The Challenge
A picture is worth a thousand words, but only if you can see it.
253M
people worldwide live with visual impairments.
For them, the digital world, built on images, can feel like a book with most of its pages torn out. Standard AI offers literal, unhelpful captions, missing the story and emotion that give an image meaning.
Standard AI sees:
"A group of people on a street."
What's really there:
A triumphant marathon finish line.
Our Innovation: A New Approach
We don't just need AI that labels images; we need AI that understands them.
Building a Blueprint of the Scene
Before our system writes a single word, it creates a "scene graph"—a structured blueprint of everything in the image. It doesn't just see a "bird"; it identifies the bird, its attributes ("small," "blue"), and its relationship to other objects ("flying over the water").

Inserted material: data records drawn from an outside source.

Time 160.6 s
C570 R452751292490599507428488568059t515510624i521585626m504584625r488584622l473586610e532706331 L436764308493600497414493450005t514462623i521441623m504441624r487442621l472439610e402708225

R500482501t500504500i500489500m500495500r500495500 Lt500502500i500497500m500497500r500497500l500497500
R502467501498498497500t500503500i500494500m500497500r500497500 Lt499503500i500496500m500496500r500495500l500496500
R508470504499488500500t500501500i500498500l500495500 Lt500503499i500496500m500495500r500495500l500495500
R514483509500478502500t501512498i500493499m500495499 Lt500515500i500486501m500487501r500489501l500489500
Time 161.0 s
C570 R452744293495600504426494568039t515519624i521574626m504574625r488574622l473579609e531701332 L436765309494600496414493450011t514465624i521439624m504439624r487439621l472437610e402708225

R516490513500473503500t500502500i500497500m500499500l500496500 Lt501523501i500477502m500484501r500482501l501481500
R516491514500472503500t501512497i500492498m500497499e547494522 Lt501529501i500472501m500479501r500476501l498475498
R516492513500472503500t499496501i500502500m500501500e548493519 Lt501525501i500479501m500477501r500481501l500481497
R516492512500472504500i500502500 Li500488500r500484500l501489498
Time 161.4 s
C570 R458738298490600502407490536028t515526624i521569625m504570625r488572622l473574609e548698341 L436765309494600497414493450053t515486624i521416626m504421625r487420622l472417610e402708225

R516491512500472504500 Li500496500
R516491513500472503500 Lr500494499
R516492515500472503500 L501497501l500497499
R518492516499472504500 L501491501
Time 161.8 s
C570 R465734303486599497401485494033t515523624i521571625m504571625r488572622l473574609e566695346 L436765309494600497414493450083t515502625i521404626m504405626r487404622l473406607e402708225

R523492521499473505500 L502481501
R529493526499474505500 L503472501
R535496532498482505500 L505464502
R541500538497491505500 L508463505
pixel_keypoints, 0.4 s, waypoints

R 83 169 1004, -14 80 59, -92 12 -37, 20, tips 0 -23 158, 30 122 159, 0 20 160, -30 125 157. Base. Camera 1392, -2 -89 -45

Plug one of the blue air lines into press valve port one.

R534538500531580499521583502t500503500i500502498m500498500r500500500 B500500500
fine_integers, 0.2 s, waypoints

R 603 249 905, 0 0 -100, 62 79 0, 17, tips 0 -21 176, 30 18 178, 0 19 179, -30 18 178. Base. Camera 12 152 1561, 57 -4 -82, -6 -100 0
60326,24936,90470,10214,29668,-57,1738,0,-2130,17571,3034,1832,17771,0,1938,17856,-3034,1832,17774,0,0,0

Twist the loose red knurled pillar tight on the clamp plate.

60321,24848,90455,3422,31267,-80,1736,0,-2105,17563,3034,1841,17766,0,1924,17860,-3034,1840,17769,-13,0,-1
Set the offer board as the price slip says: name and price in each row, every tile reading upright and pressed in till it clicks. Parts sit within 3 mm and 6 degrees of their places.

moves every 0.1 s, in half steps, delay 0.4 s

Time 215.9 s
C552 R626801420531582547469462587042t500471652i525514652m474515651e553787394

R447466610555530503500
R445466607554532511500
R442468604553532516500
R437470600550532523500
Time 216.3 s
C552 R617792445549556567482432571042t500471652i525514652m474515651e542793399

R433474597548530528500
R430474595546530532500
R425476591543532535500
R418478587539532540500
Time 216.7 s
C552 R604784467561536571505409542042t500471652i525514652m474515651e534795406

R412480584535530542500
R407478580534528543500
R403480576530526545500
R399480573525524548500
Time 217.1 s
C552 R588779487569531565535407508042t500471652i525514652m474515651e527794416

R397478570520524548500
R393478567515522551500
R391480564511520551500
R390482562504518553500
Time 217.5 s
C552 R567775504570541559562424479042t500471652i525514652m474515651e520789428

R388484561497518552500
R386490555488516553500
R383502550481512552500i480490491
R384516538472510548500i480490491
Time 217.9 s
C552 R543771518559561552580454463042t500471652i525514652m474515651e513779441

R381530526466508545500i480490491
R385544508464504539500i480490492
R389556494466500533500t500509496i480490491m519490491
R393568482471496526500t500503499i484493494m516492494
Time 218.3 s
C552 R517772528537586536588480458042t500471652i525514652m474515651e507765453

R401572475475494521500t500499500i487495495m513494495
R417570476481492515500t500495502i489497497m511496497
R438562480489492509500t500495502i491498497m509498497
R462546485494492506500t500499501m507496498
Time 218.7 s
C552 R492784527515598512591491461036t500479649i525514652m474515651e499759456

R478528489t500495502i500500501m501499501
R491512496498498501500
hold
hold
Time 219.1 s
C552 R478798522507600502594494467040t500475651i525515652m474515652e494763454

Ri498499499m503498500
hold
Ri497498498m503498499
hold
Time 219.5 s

By converting visual chaos into an organized map, we give the AI a deeper understanding. We fused this with powerful models like CLIP and GPT-2 to construct descriptions from a foundation of understood facts.
The ClipCapGAT architecture, combining scene graphs with CLIP and GPT-2.
Captions on Demand
This deeper understanding unlocks our most important feature: hierarchical, controllable captions.
Putting the User in Control
Instead of one static description, the user can explore the image at their own pace. This simple shift empowers the user, giving them the agency to explore a visual world on their own terms.
"A woman is standing in a kitchen."
"A smiling woman with a red apron is standing in a modern kitchen, holding a wooden spoon."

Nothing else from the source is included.